The Same Playbook, Different Colors

 

Whether it’s red states raising thresholds or blue states rewriting ballot titles, the pattern is clear: those in power act to preserve their dominance.

 

In conservative states, restrictions tend to follow progressive victories. In liberal states, they often follow conservative challenges. Both are responses to political discomfort — when voters threaten to upend policies favored by the majority party.

 

The tactics share common DNA:

 

  • Higher hurdles — Increasing signature or vote thresholds.

  • Narrower windows — Shortening timeframes for petition collection.

  • Geographic traps — Requiring signatures from many districts to dilute urban strength.

  • Administrative control — Giving partisan officials greater authority over titles, summaries, or certification.

 

Each measure chips away at the principle that the people, not the politicians, should have the final say.

 

Why It Matters — and What Comes Next

 

Direct democracy has never been perfect. Some reforms, like transparency requirements or fraud prevention measures, have legitimate aims. But taken together, the wave of restrictions since 2010 marks the most significant retreat from citizen lawmaking since the initiative process began more than a century ago.

 

When politicians rewrite the rules to protect themselves from the electorate, they erode not only trust but the very mechanism that allows citizens to correct excesses of government.

 

The danger isn’t confined to one ideology.
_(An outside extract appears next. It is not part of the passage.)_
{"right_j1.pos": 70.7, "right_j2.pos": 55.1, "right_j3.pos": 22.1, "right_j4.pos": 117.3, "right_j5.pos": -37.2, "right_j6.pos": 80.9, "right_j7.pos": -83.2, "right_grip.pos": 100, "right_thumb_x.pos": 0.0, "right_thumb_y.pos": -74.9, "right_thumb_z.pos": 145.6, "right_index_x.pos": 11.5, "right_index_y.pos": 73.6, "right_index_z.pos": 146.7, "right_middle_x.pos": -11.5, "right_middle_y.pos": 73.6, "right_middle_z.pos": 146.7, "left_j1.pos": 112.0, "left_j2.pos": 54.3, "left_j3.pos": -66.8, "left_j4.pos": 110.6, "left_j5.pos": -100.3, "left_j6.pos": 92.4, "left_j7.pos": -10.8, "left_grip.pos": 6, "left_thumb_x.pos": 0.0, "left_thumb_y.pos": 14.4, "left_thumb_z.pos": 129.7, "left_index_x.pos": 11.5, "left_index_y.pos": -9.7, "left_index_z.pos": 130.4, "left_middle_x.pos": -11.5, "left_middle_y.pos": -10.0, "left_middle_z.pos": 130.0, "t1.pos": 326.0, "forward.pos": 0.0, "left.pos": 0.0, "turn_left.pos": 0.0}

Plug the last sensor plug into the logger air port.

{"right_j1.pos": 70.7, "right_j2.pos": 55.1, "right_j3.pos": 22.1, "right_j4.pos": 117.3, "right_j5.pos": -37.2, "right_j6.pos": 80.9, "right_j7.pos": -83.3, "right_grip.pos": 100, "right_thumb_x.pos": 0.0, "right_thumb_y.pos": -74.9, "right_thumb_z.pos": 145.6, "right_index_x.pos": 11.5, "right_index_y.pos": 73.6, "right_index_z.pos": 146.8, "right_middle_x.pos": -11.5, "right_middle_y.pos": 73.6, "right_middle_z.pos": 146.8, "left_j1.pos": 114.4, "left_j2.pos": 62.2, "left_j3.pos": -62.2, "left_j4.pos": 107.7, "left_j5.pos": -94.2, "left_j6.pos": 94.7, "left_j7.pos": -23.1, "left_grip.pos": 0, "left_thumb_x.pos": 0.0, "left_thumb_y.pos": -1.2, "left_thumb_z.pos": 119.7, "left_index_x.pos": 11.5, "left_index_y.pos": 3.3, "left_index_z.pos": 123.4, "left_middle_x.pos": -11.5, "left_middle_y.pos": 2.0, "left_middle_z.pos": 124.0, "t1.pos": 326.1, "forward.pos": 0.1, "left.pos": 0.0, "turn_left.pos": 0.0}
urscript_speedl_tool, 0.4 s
It’s a bipartisan reflex — and one that should concern everyone who values self-government.

 

The HexaCom Perspective

 

At HexaCom Group, we approach ballot measure campaigns from a position of respect for the process itself. Across more than 200 campaigns in nearly 30 states, we’ve worked for clients that have fought for voter approval of their supported position with respect for the electorate rather than seeking to change the rules. We’ve seen how vibrant, transparent initiative systems empower voters to decide real policy questions on their merits.

 

We believe the solution lies not in limiting participation but in strengthening confidence — through fair rules, neutral ballot language, and processes that encourage debate rather than suppress it.

 

When citizens are trusted to govern directly, democracy doesn’t weaken — it deepens. The erosion of that trust, from either side, is the real threat.

 

Conclusion: Restoring Trust in the People

 

The initiative and referendum were born out of frustration with unresponsive government. A century later, that frustration has returned — and so has the temptation among those in power to control what the people may decide.

 

If both parties continue to view direct democracy as a threat rather than a responsibility, the casualties will not be partisan wins or losses. They will be the public’s faith in its own capacity to lead.

 

For professionals in public affairs and policy, understanding this bipartisan dynamic is essential. The coming decade will likely determine whether direct democracy remains a living institution — or fades into a relic of a more participatory past.

 

At HexaCom Group, we’ll continue doing what we’ve done for over thirty years: helping clients navigate this evolving landscape while standing for the fundamental idea that the people themselves deserve a voice.